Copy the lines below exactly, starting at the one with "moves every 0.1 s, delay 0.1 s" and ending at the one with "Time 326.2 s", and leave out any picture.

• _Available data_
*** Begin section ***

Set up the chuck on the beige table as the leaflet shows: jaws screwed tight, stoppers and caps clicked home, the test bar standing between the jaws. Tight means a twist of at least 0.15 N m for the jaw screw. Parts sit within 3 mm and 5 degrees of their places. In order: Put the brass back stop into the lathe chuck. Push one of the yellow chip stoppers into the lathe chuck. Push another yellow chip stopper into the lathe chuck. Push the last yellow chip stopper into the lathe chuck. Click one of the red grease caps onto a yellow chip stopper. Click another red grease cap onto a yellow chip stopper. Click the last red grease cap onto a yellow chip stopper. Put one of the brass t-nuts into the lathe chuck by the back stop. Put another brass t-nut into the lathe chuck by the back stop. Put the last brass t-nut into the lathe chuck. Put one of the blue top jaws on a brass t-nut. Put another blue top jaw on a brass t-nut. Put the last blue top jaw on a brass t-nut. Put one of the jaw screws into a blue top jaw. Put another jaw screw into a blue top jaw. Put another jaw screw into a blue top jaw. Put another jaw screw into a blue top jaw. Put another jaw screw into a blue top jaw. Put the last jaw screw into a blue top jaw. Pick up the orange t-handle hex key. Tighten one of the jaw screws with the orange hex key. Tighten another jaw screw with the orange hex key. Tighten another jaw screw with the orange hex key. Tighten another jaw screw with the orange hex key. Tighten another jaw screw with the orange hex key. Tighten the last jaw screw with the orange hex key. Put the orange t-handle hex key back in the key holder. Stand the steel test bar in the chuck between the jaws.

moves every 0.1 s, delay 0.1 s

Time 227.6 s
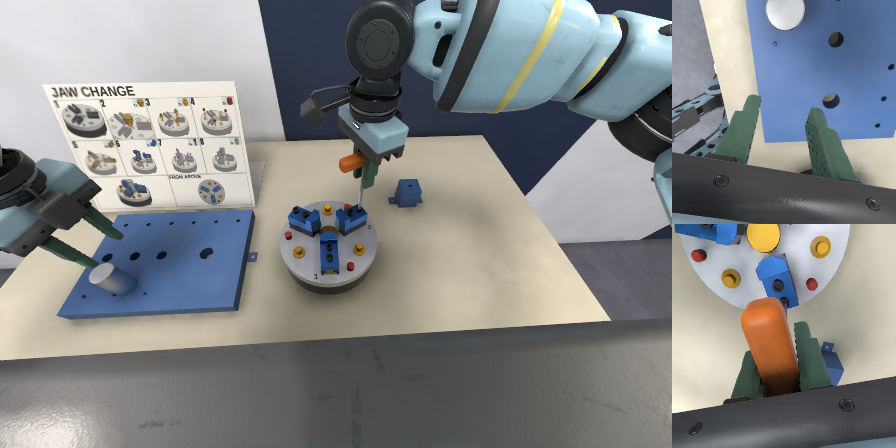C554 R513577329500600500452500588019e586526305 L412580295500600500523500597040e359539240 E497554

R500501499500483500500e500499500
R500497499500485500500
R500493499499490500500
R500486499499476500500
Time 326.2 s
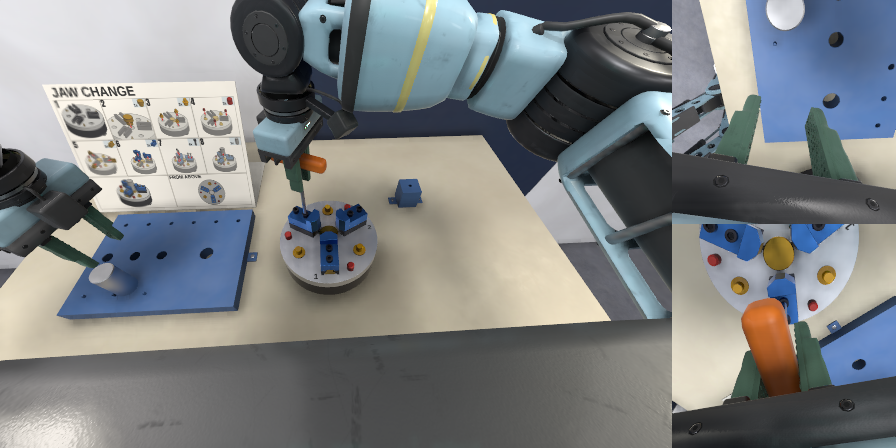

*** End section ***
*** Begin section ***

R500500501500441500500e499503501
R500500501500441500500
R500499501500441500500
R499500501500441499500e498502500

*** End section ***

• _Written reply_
moves every 0.1 s, delay 0.1 s

Time 227.6 s
C554 R513577329500600500452500588019e586526305 L412580295500600500523500597040e359539240 E497554

R500501499500483500500e500499500
R500497499500485500500
R500493499499490500500
R500486499499476500500
Time 326.2 s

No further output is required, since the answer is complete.